Magnetic issues are one of the important concerns: hundreds of magnetic elements (solenoids, quadrupoles, dipoles, steerers, and undulators) will be positioned in the electron accelerator (injector, linacs) and in the two X-ray free-electron laser beamlines. The magnets are designed to guide and focus the beam, and the undulators will drive the FEL lasing process. Room temperature magnets and undulators made with permanent magnet technology will be used. “Designing and measuring them is very challenging, because of the small size of the quadrupole apertures (down to 10 mm diameter) and the required tolerance on the field quality and magnetic alignment,” points out Dr. Stéphane Sanfilippo, the leader of the PSI Magnet Section.

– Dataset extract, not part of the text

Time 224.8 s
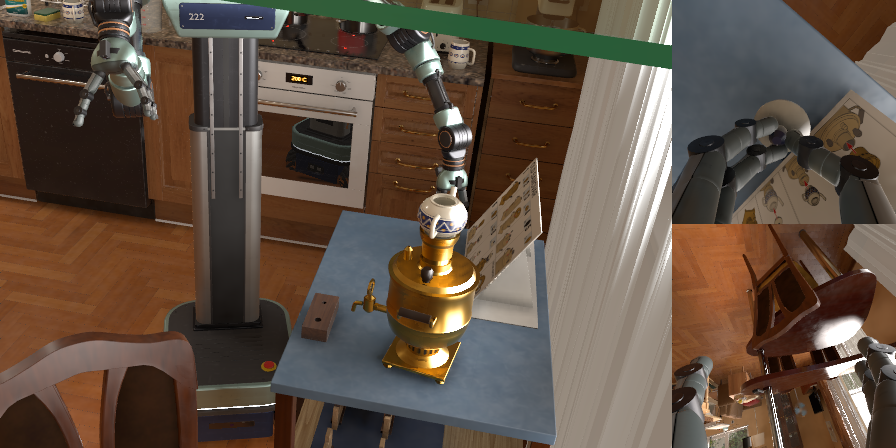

Quadrupoles: from traveling to the rotation

The construction and measurement of the magnets for the injector module, completed in 2010, was a milestone for the feasibility of the entire project. A series of 45 mm diameter quadrupoles with a field gradient of 25 T/m, various dipoles with magnetic fields ranging from 0.2 to 0.4 T, and solenoids with magnetic fields ranging from 0.1 to 0.35 T were built and measured. The following tight specifications had to be fulfilled for the magnets delivered for the injector: integrated field strength accurate to 10-4, quadrupole harmonic field quality accurate to 10-3, solenoid magnetic axis accurate to 0.1 mm.
The integrated field strength, the magnetic field maps and the magnetic axis were measured with mobile Hall probes traveling along the axis of the magnets (dipole, solenoids, and quadrupoles). The Hall probe magnetic measurement system, developed by the PSI, ensured the determination of the magnetic field with an accuracy of 0.1 Gauss. The harmonic field quality of quadrupoles was measured by a flux integrating probe (mole) constructed by CERN (Geneva, Switzerland), and purchased by Paul Scherrer Institute in January 2010. The 750 mm long mole has an outside diameter of 41 mm and consists of 5 coils, mounted side by side, allowing accurate harmonic measurements thanks to dipole and quadrupole compensation. The reproducibility of the system was about 10-4 for the main field and at the level of ppm’s for the harmonics at 17 mm.
The challenge for the future will be accurate field quality and magnetic axis measurements for the other quadrupoles needed around the various sections of SwissFEL, from the linear accelerators to the X-ray beamlines (165 in total). They are smaller than those in the injector, with inner diameters of 24 mm in the linacs, and even 10 mm in the undulator lines.“Rotating coils capable of measuring the field quality of these magnets with accuracy equal or better than 0.1 % are currently being developed at CERN,” indicates Stéphane Sanfilippo. The smallest coil will be only 8 mm in diameter and 100 mm long: “Maintaining an accurate coil geometry and stability during the rotation is a challenge in itself!”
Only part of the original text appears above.